Comment 9 Eric Fiselier 2018-05-09 19:32:15 PDT
Perhaps we're talking past each other?

By "unique" i mean what [Itanium]p2.9.3 says when it states:
> After linking and loading, only one std::type_info structure is accessible via the external name defined by this ABI for any particular complete type symbol (see Vague Linkage). 

[1] https://itanium-cxx-abi.github.io/cxx-abi/abi.html#typeid
Comment 10 Eric Fiselier 2018-05-09 19:39:57 PDT
Ignore that last comment. It was misleading since the quoted section only places requirements on completed types. (Though it still requires their type info be deduplicated)

What I meant to cite was right below it:

> The name() member function returns the address of an NTBS,
> unique to the type

And

> In a flat address space (such as that of the Itanium architecture), 
> the operator==, operator!=, and before() members are easily implemented
> in terms of an address comparison of the name NTBS.
Comment 11 John McCall 2018-05-09 20:06:22 PDT
Sorry, I was thinking of various non-standard ABIs (including GCC's current ABI, IIRC, but also Darwin ARM64) which have concepts of non-unique RTTI.  That's my fault; I should have taken a second to remind myself what the Itanium ABI actually says.

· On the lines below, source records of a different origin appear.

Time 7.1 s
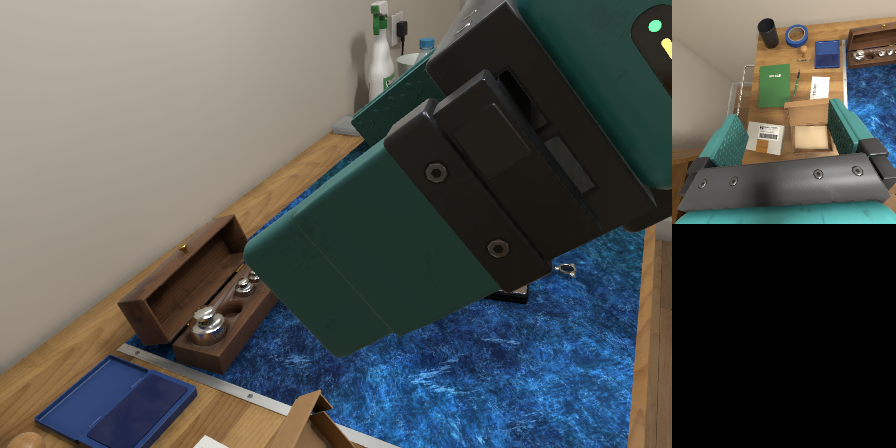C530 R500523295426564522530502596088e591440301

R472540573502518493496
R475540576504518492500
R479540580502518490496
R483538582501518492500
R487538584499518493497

The Itanium type_info algorithm assumes that the RTTI name is globally uniqued.  For a pointer to a non-internal incomplete type, Clang should emitting the type_info symbol (_ZTI*) with internal linkage and the type name symbol (_ZTS*) with weak external linkage (in LLVM terms, linkonce_odr).  It looks like Clang is emitting the type name symbol with internal linkage, which is incorrect.
Comment 12 Eric Fiselier 2018-05-09 20:08:47 PDT
Awesome, glad you agree!

I've put up a Clang patch that does just that!
https://reviews.llvm.org/D46665
Comment 13 Eric Fiselier 2018-05-10 13:44:32 PDT
Fixed in r332028 (Clang 7.0).
Comment 14 Eric Fiselier 2018-05-30 10:56:29 PDT
Reopening. The Clang changes have been reverted.